Pricing lesson from onion rings

Over the weekends, I visited Fat Papas burger restaurant with my family. We ordered Wimpy Burger ($15) and Fried Steak ($19). The portions are hearty and they tasted great. I’d go back for more someday!

After the main course, as an afterthought, we decided to order their Onion Rings ($8). It tasted good. We enjoyed it.

As I was eating, I thought, “how much does these onion and batter cost? It cannot be half the cost of Wimpy Burger right?” Yet I paid $8 VS $15, and I did not complain. The chef was able to transform some inexpensive batter and onion rings into a dish which looked yummy and appealed so much to my palette, that I was willing to pay for it.

Something clicked in my mind. I started to see that the same principle can be applied to pricing any products in business.

It doesn’t matter how much is the ingredient I put into the product or service. What matters is how I package it into something that MEET PEOPLE’S WANTS AT THE RIGHT PLACE, AT THE RIGHT TIME.

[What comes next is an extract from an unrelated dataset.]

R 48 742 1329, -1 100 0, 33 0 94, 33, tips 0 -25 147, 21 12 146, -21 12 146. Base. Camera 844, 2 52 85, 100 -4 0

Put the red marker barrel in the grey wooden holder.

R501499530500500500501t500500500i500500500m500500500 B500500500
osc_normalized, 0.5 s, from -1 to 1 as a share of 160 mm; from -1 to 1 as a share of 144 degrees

I can have the best ingredient, but if I don’t know how to cook them right, I end up with something horrible. No one is going to pay a lot for my horrible dish simply because I paid a lot for the ingredient.

Conversely, I can have the simplest ingredient, but because I have the culinary skills to cook them right, I can transform them into tasty dishes which people are willing to pay for, without asking how much are the ingredients.

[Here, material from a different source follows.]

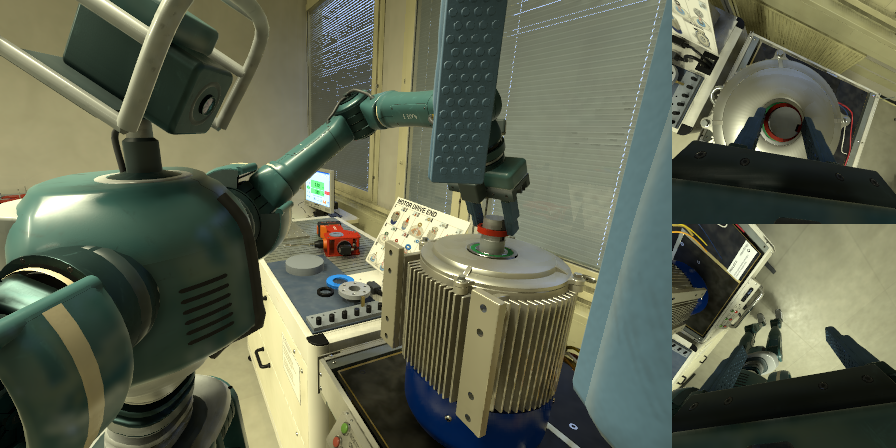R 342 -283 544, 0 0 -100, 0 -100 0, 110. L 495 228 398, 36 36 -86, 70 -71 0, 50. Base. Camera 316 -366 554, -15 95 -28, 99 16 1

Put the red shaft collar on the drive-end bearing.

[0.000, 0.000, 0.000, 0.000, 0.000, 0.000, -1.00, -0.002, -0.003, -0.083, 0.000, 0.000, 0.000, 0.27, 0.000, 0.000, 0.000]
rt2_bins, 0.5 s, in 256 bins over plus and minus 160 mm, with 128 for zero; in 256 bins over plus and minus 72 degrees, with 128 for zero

My takeaway is: don’t do what is called “cost-plus” pricing strategy. “Cost-plus” pricing means figuring out the cost of a product and from there, mark up a profit margin to come up with the selling price. With “cost-plus” pricing, coffeeshops come up with price of a cup of coffee based on all the costs involved, plus a maybe 20% profit margin. “Cost-plus” pricing allows us to get a cup of coffee at $1.20.

That is not how Starbucks and Coffee Bean & Tea Leaf figure out their price. It is not how Apple figure out the price of the next iPhone. They are able to charge way above their costs because they MEET PEOPLE’S WANTS AT THE RIGHT PLACE, AT THE RIGHT TIME.

As tutors, “cost-plus” pricing strategy means that we decide our fees based on our total costs (manpower, rental, curriculum, marketing and distribution) plus a 20% margin.

How do we step away from “cost-plus” pricing and price like Starbucks?

Hopefully this revelation at Fat Papas burger will help to open my mind and change my paradigm.